Nesta ideia de preocupação, num sentido negativo de que o Dasein se antecipe à existência
do outro, tirando-a dele, acabando, muitas vezes em assumir o seu lugar, substituindo-o em seu
sofrimento e responsabilidades, esquecendo-se de si mesmo, ele assume a forma de uma
impessoalidade, preocupando-se mais com o outro e com o que se pensa, esquecendo-se do
verdadeiro sentido de sua própria existência, momento em que ocorre uma perda do Dasein no
espaço da “opinião pública” que determina o que cada um deve fazer.
Essa degeneração do ser-com-outros para ser-entre-outros, provoca a sua inautenticidade,
o que para Heidegger se dá quando o Dasein não possui a si mesmo, quando ignora a peculiaridade
de ser ele mesmo o intérprete do mundo, agindo como se fosse, apenas, mais uma entidade ou
existência com as quais se depara no cotidiano da experiência.
Heidegger não entende esta inautenticidade como defeito, mas como uma estrutura
necessária à nossa existência como entidades auto interpretantes que não podem evitar interpretar
a si mesmos de forma não apropriada em relação ao mundo.
Desta forma, podemos concluir que, segundo Heidegger, o mitsein, que se expressa pela
preocupação, pelo cuidado com o outro, se manifesta sob duas direções: a autêntica, onde
ajudamos o outro a lidar com a sua própria liberdade e a inautêntica, quando cuidamos dele,
suprimindo-lhe a oportunidade de cuidar de si mesmo.
Nessas condições, orientar a análise pelo fenômeno da decadência não exclui, em princípio, a
possibilidade de se fazer uma experiência ontológica da presença que se abre nesse fenômeno.

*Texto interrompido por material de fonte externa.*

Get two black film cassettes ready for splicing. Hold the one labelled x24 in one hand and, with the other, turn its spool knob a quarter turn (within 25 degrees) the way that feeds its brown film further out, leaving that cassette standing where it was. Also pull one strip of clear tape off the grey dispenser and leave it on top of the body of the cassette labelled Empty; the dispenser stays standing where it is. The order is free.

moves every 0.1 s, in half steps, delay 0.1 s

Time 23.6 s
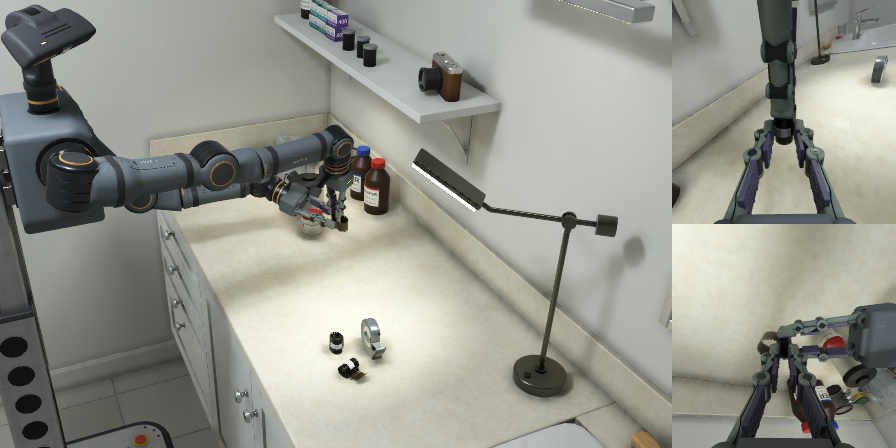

[...] A possibilidade de se chegar ao ser da presença, interpretando-se numa repetição e num
acompanhamento o compreender dado na disposição, cresce ainda mais quanto mais originário for
o fenômeno que funciona metodologicamente como disposição de abertura. De início, dizer que a
angústia fornece uma condição desse tipo não passa de mera afirmação. [...] Não há dúvida de que
o nexo entre angústia e medo é ainda obscuro. Mas é claro que, entre ambos, existe um parentesco
fenomenal. [...] Chamamos de “fuga” de si mesmo o decair da presença no impessoal e no “mundo
3[3] Maria de Sá Cavalcante, na sua tradução, vale-se do termo cura para expressar este conceito
das ocupações’. [...] O caráter de fuga tem apenas o retirar-se, baseado no medo daquilo que
desencadeia o medo, isto é, do ameaçador. [...] Para se compreender o que se quer dizer com fuga
decadente de si mesma, inerente à presença, é preciso lembrar que a constituição fundamental da
presença é ser-no-mundo. Aquilo com que a angustia se angustia é o ser-no-mundo como tal. [...]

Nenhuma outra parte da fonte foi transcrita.